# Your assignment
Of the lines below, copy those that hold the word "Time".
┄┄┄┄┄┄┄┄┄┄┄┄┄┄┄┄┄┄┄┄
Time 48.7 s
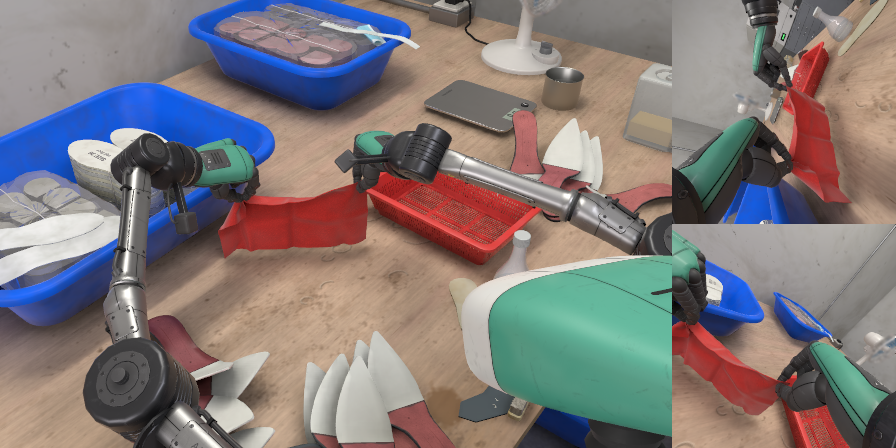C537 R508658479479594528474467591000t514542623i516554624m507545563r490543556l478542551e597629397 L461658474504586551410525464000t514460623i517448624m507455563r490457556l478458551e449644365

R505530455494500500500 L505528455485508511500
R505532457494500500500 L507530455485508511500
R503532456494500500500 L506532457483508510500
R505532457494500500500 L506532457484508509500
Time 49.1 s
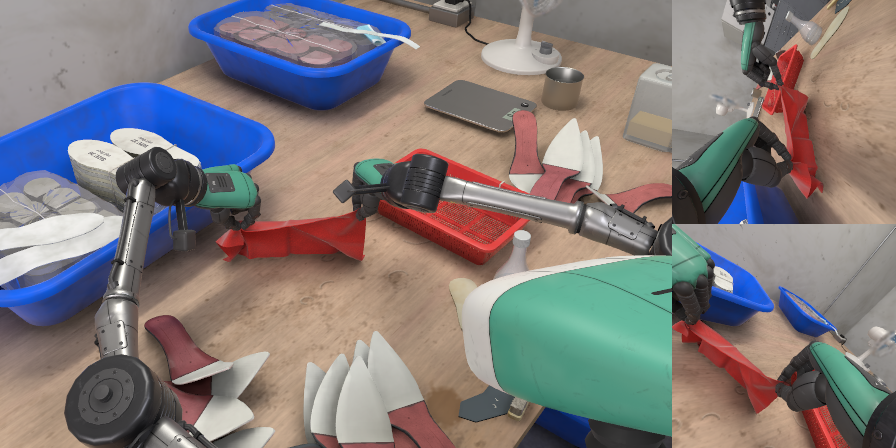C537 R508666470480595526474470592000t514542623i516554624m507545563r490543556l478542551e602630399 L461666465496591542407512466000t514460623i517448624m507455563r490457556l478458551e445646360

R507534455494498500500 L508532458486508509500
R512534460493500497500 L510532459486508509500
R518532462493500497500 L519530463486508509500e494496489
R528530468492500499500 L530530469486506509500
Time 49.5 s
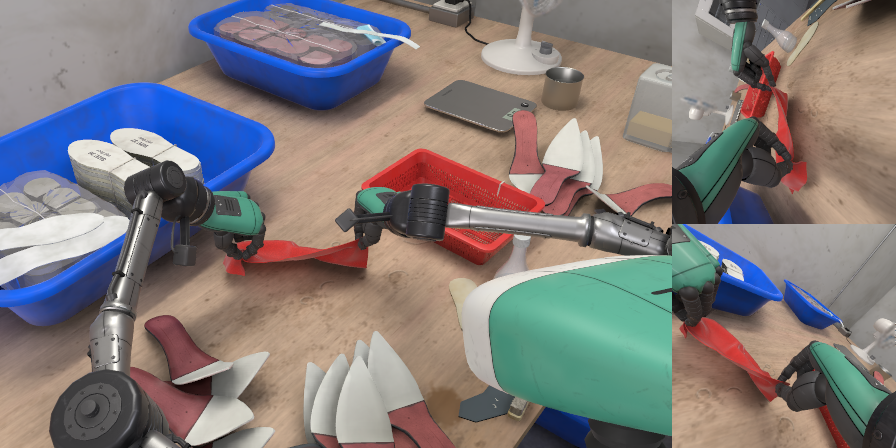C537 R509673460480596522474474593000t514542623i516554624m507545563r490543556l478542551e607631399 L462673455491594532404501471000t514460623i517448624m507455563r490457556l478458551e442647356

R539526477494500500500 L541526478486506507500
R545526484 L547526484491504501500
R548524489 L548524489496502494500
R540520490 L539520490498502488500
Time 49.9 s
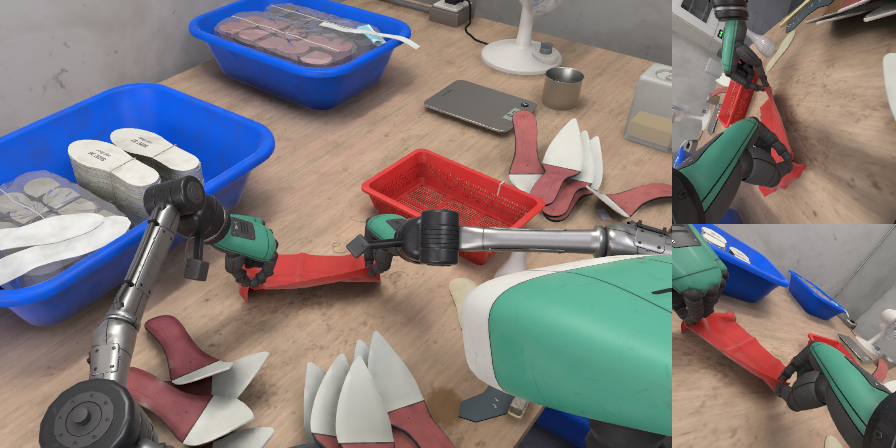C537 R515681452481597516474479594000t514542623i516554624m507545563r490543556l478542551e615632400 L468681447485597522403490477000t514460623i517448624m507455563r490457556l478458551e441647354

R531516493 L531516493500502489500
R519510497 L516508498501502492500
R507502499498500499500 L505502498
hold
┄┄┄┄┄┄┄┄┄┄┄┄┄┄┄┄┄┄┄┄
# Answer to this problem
Time 48.7 s
Time 49.1 s
Time 49.5 s
Time 49.9 s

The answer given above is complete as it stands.